The package of actions, which includes Sir Donald


Brydon's independent audit review and the CMA's market study, must be examined for their effectiveness. This
is suggested by the government's Better Regulation Framework. Due to the entire cost of the package to
enterprises, it is vital to examine the anticipated benefits. After agreeing on the specifics of the measures and the
results of impact assessments, it is essential to engage with stakeholders to ensure that the final reform package
is effective and accomplishes its intended aims. During audits, complaints concerning behavior or quality are
most often expressed, according to our findings. The response must be immediate and decisive, concentrating on
governance, reporting, and auditing while avoiding actions of secondary impact. Audit companies and board
members need a tighter level of control. Due to the intricacy of the suggested modifications and the time and
effort needed to develop and assess them, careful prioritization is important.
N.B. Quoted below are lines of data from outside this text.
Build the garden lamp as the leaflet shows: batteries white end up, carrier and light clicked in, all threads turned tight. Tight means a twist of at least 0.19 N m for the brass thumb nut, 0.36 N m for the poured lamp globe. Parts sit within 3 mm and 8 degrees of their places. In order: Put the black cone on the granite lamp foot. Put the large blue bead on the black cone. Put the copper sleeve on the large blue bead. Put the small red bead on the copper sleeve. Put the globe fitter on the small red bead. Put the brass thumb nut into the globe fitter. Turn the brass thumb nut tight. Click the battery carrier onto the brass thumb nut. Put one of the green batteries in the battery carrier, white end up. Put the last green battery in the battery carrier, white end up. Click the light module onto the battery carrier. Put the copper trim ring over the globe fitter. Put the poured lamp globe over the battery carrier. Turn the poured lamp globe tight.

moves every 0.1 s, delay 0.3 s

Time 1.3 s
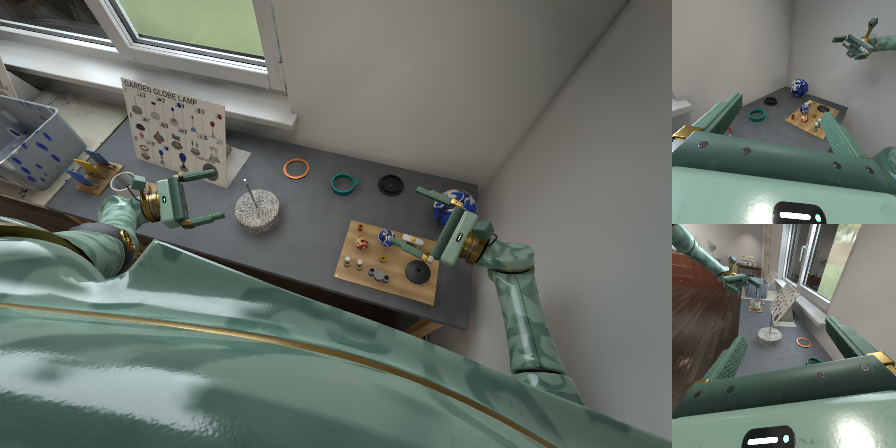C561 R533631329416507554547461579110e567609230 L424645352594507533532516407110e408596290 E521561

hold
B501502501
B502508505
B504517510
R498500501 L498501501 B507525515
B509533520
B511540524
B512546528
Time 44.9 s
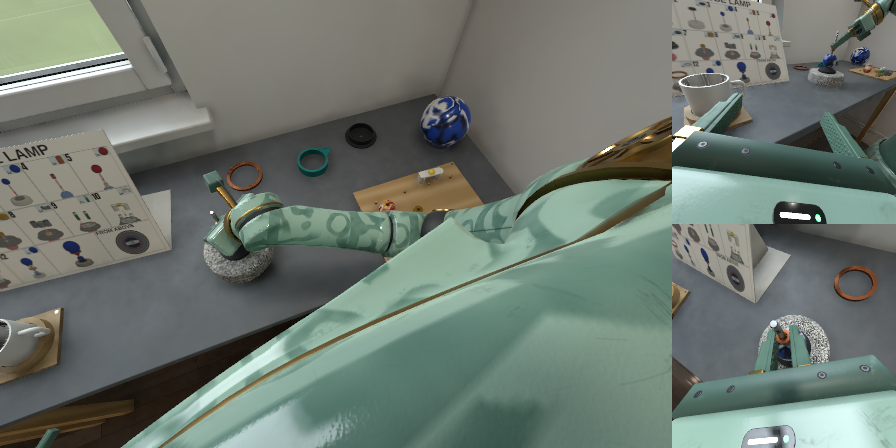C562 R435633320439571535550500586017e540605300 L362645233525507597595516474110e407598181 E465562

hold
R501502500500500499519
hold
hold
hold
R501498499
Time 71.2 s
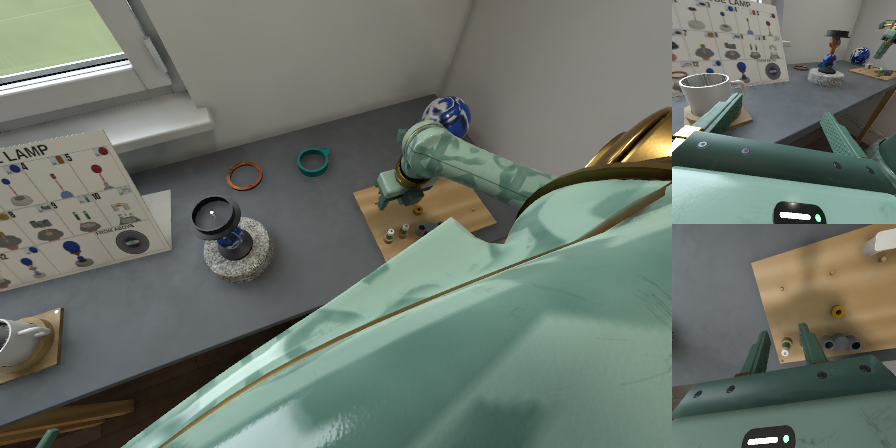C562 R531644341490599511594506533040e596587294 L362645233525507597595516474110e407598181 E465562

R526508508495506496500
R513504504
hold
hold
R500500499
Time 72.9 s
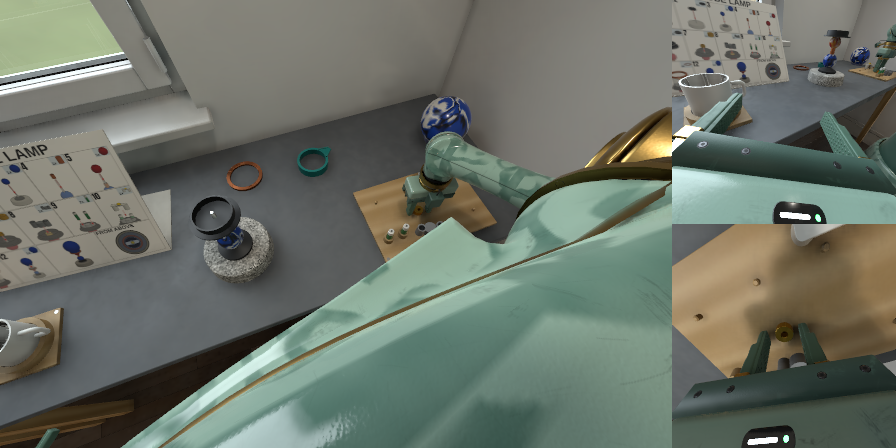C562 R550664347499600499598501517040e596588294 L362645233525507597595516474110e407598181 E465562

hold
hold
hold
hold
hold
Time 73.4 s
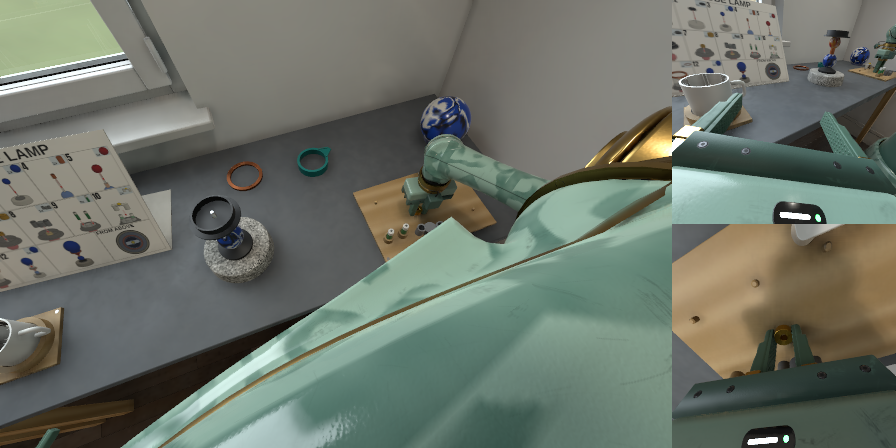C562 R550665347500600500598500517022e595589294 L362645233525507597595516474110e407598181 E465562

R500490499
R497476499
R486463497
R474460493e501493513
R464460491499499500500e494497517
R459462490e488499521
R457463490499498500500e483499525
Without it, legislators and
regulators will be impotent, and the public should not anticipate any significant policy or practice reforms.
Specifically, we recommend the following objectives for auditors and board members: The Institute of
Chartered Accountants in England and Wales (ICAEW) believes that the current system may be improved by
prioritizing stability over turmoil, rethinking fraud, improving audit reporting, and arguing for proportionality
(ICAEW representative, 64/19). Regarding director responsibility and requirements under the Companies Act,
the ICAEW believes the new regulator should be given additional authority. Directors are required by the
Companies Act to maintain accurate financial records at all times (section 386). According to REP 64/19, this
might form the basis of a new framework in the United Kingdom that imposes higher internal control criteria on
both directors and auditors. In addition, we advocate stricter implementation of Section 501 of the Companies
Act, which renders misleading auditors a criminal. If this were highlighted more, it would hammer home the
message that executives and directors are responsible for providing auditors with all pertinent information. The
Court of Appeals ruled that as stated, the statute does not apply to enterprises. For ARGA to take action against
companies, the legislation must be amended.